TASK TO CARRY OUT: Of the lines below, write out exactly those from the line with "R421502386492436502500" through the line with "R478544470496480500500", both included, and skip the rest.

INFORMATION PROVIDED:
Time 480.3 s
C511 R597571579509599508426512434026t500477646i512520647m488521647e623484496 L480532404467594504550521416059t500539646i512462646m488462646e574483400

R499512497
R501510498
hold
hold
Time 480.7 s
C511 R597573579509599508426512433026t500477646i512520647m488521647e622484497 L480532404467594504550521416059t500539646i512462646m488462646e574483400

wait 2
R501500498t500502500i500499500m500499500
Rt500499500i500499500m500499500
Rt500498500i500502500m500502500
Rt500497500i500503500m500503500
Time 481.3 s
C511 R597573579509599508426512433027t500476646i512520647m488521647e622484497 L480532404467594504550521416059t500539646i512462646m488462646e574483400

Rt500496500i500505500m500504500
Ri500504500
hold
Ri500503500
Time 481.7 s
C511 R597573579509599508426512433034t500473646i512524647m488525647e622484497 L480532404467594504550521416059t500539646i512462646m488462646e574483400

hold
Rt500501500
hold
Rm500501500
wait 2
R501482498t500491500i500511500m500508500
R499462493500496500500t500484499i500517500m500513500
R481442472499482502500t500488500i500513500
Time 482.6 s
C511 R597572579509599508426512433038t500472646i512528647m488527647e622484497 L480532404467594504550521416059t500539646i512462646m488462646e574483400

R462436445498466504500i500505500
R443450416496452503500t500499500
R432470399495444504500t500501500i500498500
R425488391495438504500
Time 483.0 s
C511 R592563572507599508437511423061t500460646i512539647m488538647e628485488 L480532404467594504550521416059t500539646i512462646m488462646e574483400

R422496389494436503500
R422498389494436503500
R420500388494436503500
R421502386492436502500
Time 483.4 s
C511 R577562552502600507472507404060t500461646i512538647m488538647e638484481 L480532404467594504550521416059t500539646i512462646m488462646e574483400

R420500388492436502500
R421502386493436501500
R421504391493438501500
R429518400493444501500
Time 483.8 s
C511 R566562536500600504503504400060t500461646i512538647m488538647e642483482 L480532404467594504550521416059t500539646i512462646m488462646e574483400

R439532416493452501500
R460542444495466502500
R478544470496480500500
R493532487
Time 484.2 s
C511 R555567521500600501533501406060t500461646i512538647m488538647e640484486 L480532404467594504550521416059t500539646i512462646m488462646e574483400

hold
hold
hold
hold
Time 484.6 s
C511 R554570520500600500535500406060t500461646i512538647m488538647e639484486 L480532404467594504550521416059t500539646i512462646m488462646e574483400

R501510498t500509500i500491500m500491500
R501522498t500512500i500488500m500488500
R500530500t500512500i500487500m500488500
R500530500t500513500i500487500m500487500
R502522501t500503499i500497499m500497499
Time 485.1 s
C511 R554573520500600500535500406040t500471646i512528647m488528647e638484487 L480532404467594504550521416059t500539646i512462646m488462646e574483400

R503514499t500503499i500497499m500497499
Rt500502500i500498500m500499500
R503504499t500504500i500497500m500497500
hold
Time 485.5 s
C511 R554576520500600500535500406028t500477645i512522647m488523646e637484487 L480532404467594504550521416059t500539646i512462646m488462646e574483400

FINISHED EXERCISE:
R421502386492436502500
Time 483.4 s
C511 R577562552502600507472507404060t500461646i512538647m488538647e638484481 L480532404467594504550521416059t500539646i512462646m488462646e574483400

R420500388492436502500
R421502386493436501500
R421504391493438501500
R429518400493444501500
Time 483.8 s
C511 R566562536500600504503504400060t500461646i512538647m488538647e642483482 L480532404467594504550521416059t500539646i512462646m488462646e574483400

R439532416493452501500
R460542444495466502500
R478544470496480500500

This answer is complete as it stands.